GA4’s event-based schema with nested arrays causes slow queries and forces complex calculated fields. Dashboards with more than 3-4 widgets from raw GA4 data become unusably slow. [src1]
Use BigQuery export to flatten and aggregate GA4 data into clean tables. Point the dashboard at pre-modeled tables for 2-3 second loads instead of 30+.

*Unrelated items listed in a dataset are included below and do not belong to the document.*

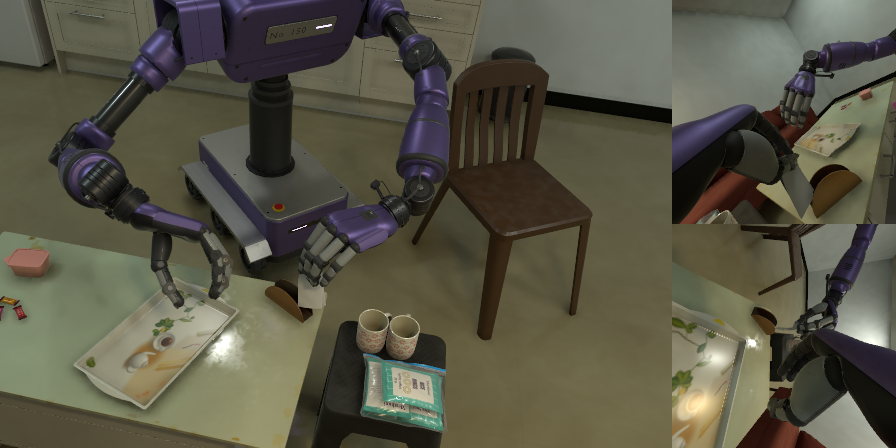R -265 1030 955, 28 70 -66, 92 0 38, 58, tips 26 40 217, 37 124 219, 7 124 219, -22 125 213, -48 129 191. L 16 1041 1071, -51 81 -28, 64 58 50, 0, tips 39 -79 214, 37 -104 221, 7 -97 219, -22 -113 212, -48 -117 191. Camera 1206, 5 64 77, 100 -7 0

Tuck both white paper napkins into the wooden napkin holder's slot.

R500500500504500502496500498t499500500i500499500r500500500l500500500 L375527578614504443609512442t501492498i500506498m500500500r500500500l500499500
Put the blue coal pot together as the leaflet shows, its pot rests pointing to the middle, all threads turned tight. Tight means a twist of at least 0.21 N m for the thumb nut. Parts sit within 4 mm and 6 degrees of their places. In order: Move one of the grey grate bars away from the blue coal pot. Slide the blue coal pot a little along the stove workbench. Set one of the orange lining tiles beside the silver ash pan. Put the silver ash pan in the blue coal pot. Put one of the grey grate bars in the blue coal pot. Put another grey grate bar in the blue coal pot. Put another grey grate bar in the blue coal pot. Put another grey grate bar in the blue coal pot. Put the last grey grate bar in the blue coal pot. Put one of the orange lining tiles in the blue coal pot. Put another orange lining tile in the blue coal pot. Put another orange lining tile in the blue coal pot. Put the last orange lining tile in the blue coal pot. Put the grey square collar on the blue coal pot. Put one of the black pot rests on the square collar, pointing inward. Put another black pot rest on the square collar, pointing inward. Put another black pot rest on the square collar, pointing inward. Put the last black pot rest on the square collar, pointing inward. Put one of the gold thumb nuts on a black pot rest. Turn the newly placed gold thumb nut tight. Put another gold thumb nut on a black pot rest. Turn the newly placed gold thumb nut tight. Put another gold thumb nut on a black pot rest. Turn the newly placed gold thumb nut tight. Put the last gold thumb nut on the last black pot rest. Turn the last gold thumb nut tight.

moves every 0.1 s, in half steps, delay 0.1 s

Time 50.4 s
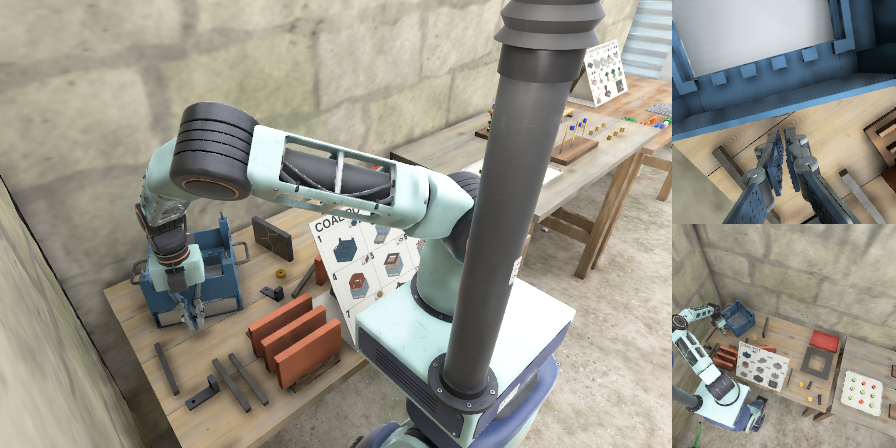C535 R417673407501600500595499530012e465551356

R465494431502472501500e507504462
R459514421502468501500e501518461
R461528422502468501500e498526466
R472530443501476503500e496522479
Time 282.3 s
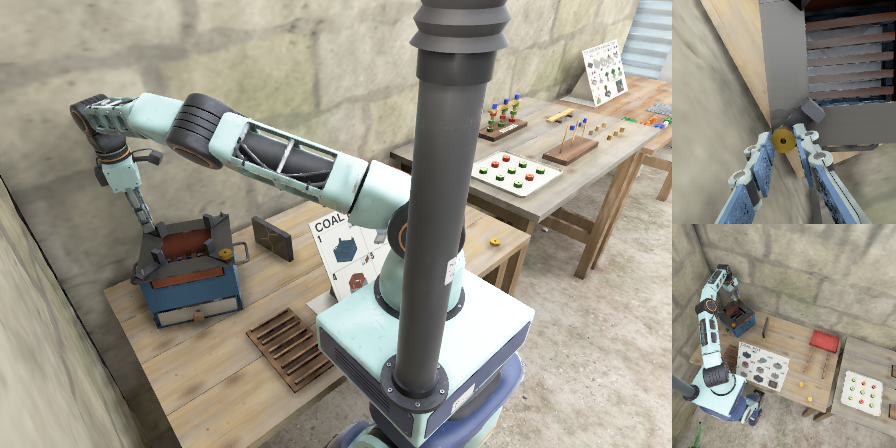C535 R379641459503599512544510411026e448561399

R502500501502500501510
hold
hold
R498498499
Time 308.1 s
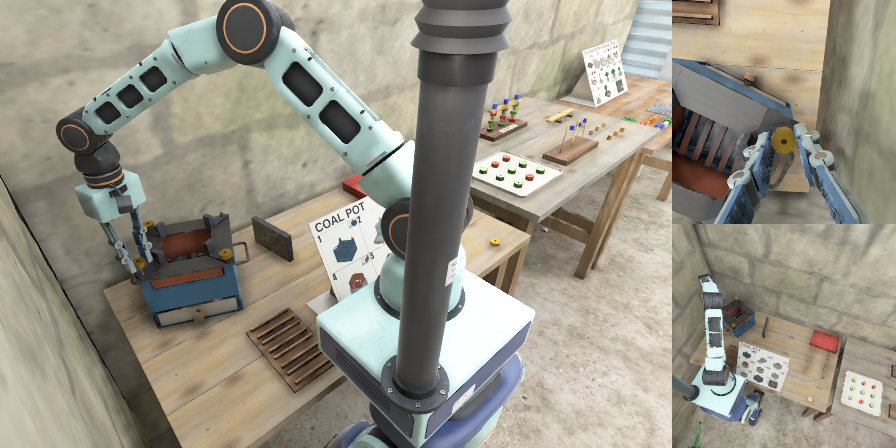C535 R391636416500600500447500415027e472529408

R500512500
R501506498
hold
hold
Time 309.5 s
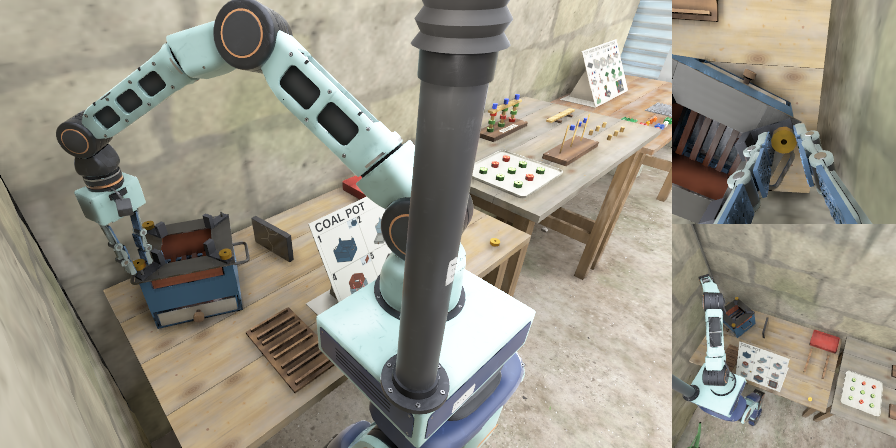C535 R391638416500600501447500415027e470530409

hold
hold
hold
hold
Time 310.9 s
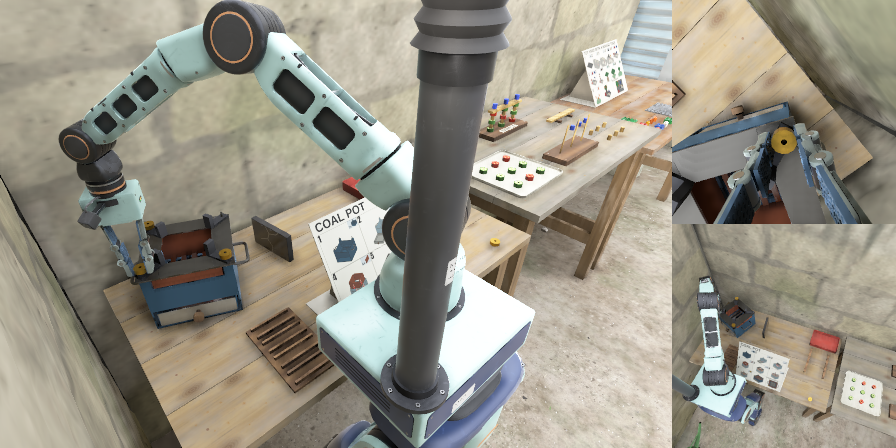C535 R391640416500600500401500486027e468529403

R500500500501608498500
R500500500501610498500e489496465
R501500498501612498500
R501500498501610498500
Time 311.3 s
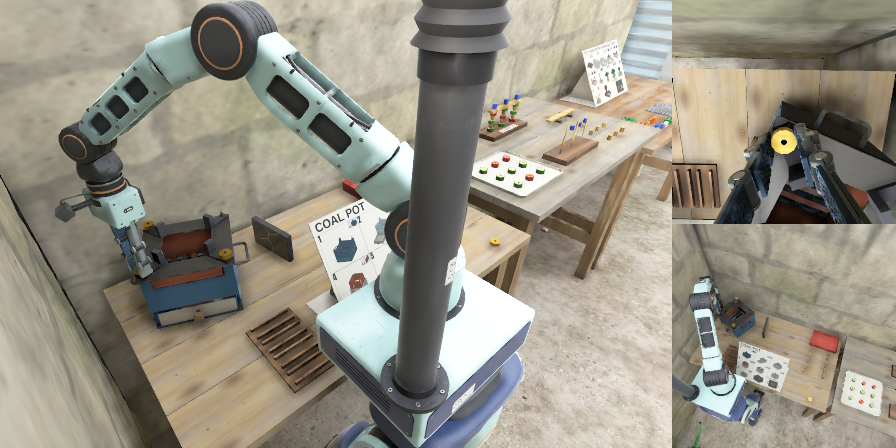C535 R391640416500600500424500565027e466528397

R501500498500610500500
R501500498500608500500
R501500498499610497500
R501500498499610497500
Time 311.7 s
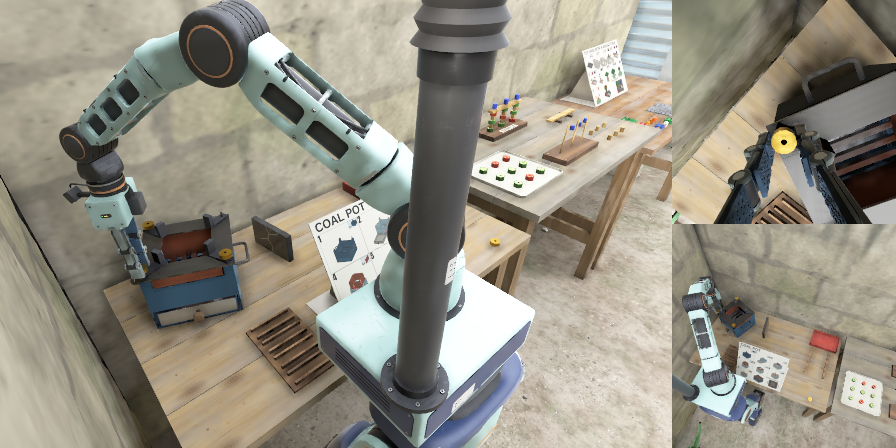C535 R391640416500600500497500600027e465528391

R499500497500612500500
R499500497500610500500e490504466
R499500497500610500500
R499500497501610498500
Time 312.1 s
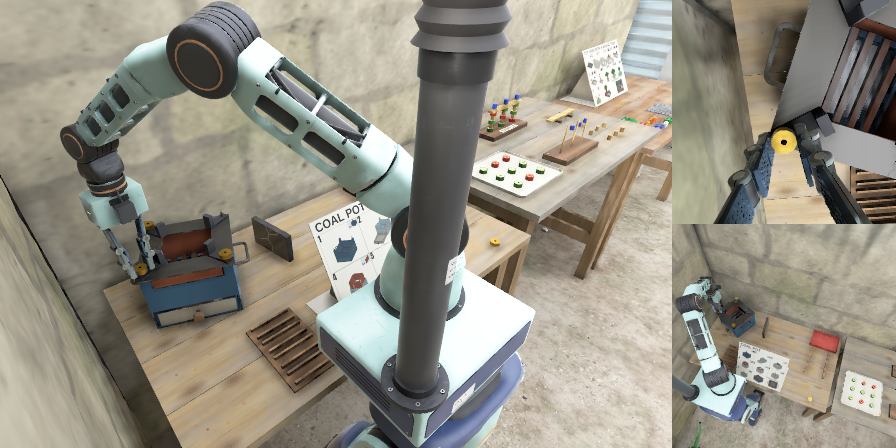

Dashboards with 50+ widgets across 10 pages get ignored. Stakeholders cannot find the metrics that matter and stop checking within weeks. [src5]
Focus on metrics tied to business decisions: spend, revenue, ROAS, CPA, funnel conversion rates. Add detail pages only when stakeholders request them.
Use when an agent needs to produce a working multi-channel marketing dashboard — not a document describing what metrics to track. Requires active GA4 data collection and at least one ad platform running campaigns. Best executed after marketing strategy is defined and campaigns are live with 30+ days of data.